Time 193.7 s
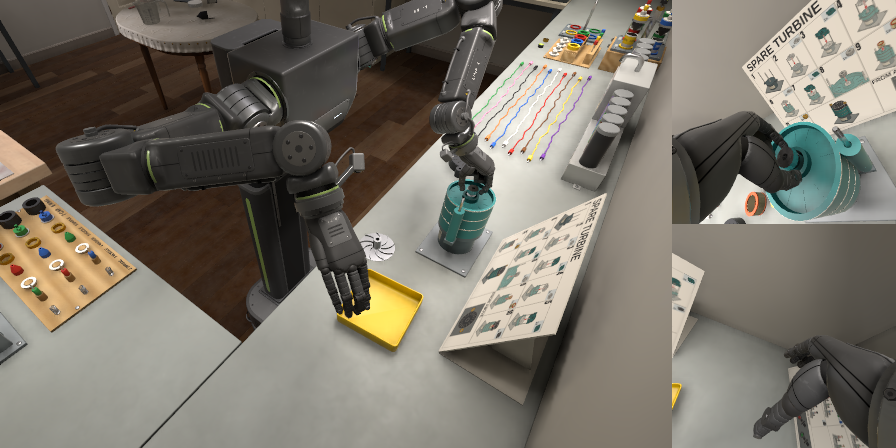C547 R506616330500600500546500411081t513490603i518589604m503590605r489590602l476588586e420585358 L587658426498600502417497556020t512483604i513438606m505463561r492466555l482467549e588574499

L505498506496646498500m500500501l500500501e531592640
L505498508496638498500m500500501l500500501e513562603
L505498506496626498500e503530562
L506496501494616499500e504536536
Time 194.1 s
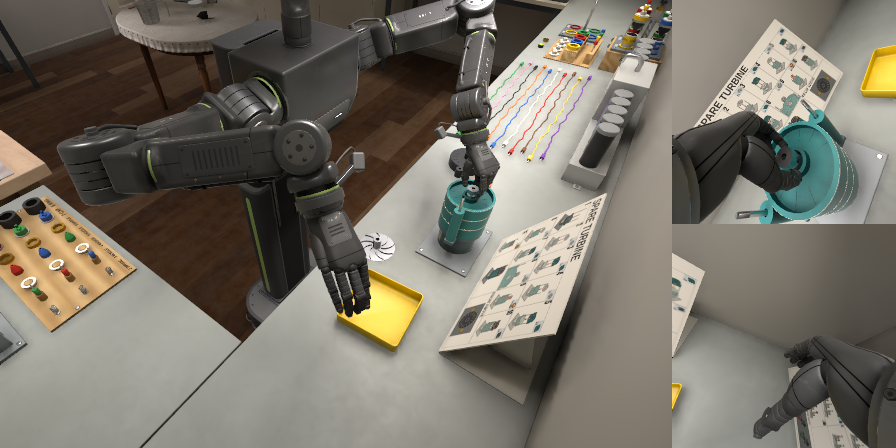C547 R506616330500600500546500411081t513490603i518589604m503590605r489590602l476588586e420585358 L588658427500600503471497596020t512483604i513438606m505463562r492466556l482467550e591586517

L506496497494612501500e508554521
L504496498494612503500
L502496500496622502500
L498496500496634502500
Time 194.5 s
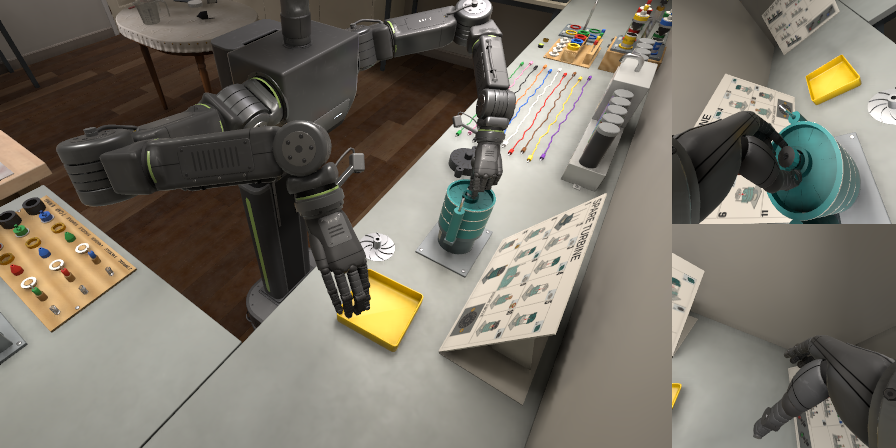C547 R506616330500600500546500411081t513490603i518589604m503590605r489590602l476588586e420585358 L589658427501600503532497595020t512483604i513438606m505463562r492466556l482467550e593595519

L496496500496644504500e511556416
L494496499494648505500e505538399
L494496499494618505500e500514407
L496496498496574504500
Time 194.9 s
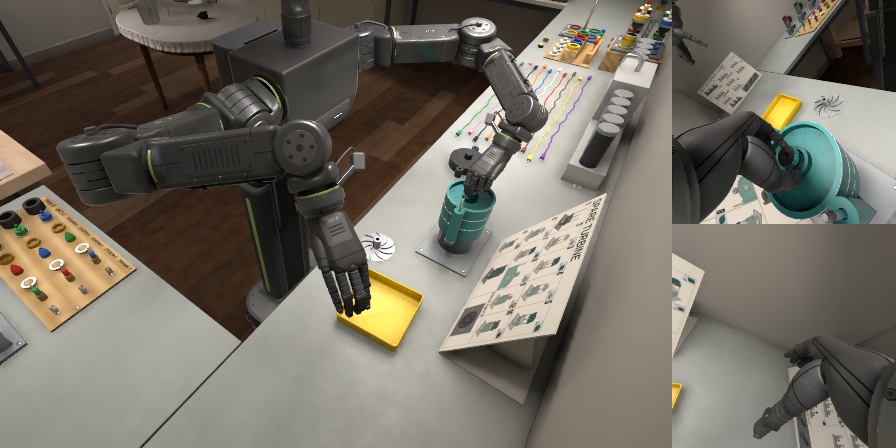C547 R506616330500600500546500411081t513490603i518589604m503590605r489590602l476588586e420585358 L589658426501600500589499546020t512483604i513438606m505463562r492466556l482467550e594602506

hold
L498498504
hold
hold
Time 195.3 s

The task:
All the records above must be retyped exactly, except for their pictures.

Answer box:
Time 193.7 s
C547 R506616330500600500546500411081t513490603i518589604m503590605r489590602l476588586e420585358 L587658426498600502417497556020t512483604i513438606m505463561r492466555l482467549e588574499

L505498506496646498500m500500501l500500501e531592640
L505498508496638498500m500500501l500500501e513562603
L505498506496626498500e503530562
L506496501494616499500e504536536
Time 194.1 s
C547 R506616330500600500546500411081t513490603i518589604m503590605r489590602l476588586e420585358 L588658427500600503471497596020t512483604i513438606m505463562r492466556l482467550e591586517

L506496497494612501500e508554521
L504496498494612503500
L502496500496622502500
L498496500496634502500
Time 194.5 s
C547 R506616330500600500546500411081t513490603i518589604m503590605r489590602l476588586e420585358 L589658427501600503532497595020t512483604i513438606m505463562r492466556l482467550e593595519

L496496500496644504500e511556416
L494496499494648505500e505538399
L494496499494618505500e500514407
L496496498496574504500
Time 194.9 s
C547 R506616330500600500546500411081t513490603i518589604m503590605r489590602l476588586e420585358 L589658426501600500589499546020t512483604i513438606m505463562r492466556l482467550e594602506

hold
L498498504
hold
hold
Time 195.3 s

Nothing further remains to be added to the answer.